The hood section 17 is a member continued from the support wall 13 and extended toward the sub-housing 11. The hood section 17 is formed to have a box shape that can store the sub-housing 11 therein. On inner surfaces of both side walls of the hood section 17, grooves 29 are formed, respectively. The groove(s) 29 is formed from the mating hood section 15 to the hood section 17. An engaged portion (not illustrated in the drawings) is formed at an end of the groove 29 on a near side of the sub-housing 11. On inner surfaces of both side walls of the hood section 17, plural acceptance grooves 31 are also formed. The acceptance grooves 31 are formed from the hood section 17 to the mating hood section 15. Therefore, engagement holes 33 are formed on the support wall 13 to pass through the acceptance grooves 31, respectively.

Lever insertion slits 35 are formed on both side walls of the hood section 17, respectively. The lever insertion slits 35 are formed along the insertion direction of the sub-housing 11 into the hood section 17, and their ends on a near side of the sub-housing 11 are open. Engagement steps 37 are formed on inner surfaces 71 of the hood section 17 along inner edges of the lever insertion slits 35, respectively. The engagement steps 37 are formed all along the inner edges of the lever insertion slits 35, respectively. The hood section 17 stores the sub-housing 11.

The sub-housing 11 is formed of an insulating material such as, for example, synthetic resin. The sub-housing 11 is formed to have a box shape that can be stored within the hood section 17. Engaging protrusions 39, which can be engaged with the engaged portions (not illustrated in the drawings) formed at ends of the grooves 29 of the hood section 17, are protruded from outer surfaces of both side walls of the sub-housing 11, respectively. The engagement of the engaging protrusions 39 with the engaged portions prevents the sub-housing 11 from being pulled out of the hood section 17.

Elastically-deformable elastic tabs 41 are extended from end edges of both side walls of the sub-housing 11 facing to the frame 9, respectively, so as to be associated with the plural acceptance grooves 31 of the hood section 17. A front protrusion 43 and a rear protrusion (not illustrated in the drawings) that protrude toward the inside of the sub-housing 11 are formed on each inner face of the elastic tabs 41. The front protrusion 43 and the rear protrusion are spaced apart so that the edge of the engagement hole 33 of the support wall 13 can be held between them.
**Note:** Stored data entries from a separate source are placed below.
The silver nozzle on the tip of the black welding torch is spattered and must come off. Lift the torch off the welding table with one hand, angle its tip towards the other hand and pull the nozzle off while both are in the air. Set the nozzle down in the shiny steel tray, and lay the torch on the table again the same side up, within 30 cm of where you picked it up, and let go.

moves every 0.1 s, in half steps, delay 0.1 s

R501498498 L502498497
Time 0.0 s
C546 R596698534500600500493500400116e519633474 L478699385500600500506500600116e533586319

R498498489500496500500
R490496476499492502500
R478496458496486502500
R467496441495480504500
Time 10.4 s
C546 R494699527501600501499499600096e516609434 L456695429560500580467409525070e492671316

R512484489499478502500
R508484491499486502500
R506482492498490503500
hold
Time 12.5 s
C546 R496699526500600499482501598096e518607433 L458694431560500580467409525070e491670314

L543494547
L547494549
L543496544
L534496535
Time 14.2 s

When the sub-housing 11 is inserted into the hood section 17, the elastic tab(s) 41 is inserted into the engagement hole 33 of the support wall 13 and the edge of the engagement hole 33 is engaged between the front protrusion 43 and the rear protrusion. The support wall 13 is held in the temporary position (see FIG. 6) in a state where the elastic tabs 41 are engaged with the engagement holes 33. In the temporary position of the support wall 13, the ends of the tab-shaped connection sections 51 of the terminals 7 are inserted into the insertion holes 19 of the support wall 13, respectively, and held thereby. When the mating housing 103 is stored in the mating hood section 15, the front protrusions 43 contact the mating housing 103 and thus the elastic tabs 41 are elastically deformed. When the elastic tabs 41 are elastically deformed, the engagement of the edges of the engagement holes 33 with the front protrusions 43 and the rear protrusion is disengaged and the support wall 13 can move to the completion position.

Axial shafts 45 project outward from outer surfaces of both side walls of the sub-housing 11, respectively. The axial shaft(s) 45 is formed to have a cylindrical shape from its base to its end. In other words, the axial shaft 45 is formed as a simple cylinder without any formation on its outer circumferential surface. Therefore, the axial shaft 45 is easy to form (no slide core structure is required in a molding die for resin molding). When the sub-housing 11 is inserted into the hood section 17 of the frame 9, the axial shafts 45 are inserted into the lever insertion slits 35 of the hood section 17, respectively.

Plural terminal storage chambers 47 capable of storing the terminals 7 are formed at an upper portion of the sub-housing 11. The terminal storage chambers 47 are extended along the connection direction of the sub-housing 11 with the mating connector 101. Note that plural terminal storage members, each of which is provided with the plural terminal storage chambers 47, are stored in a lower portion of the sub-housing 11.

Ends of the terminal storage chambers 47 on a far side of the frame 9 are open to allow insertion of the terminals 7 therein. In addition, ends of the terminal storage chambers 47 on a near side of the frame 9 are open to expose the tab-shaped connection sections 51 of the terminals 7 to the outside. In each inside of the terminal storage chambers 47, provided is an elastically-deformable engagement lance 49 that is engaged with the terminal 7 and holds the terminal 7 in the terminal storage chamber 47.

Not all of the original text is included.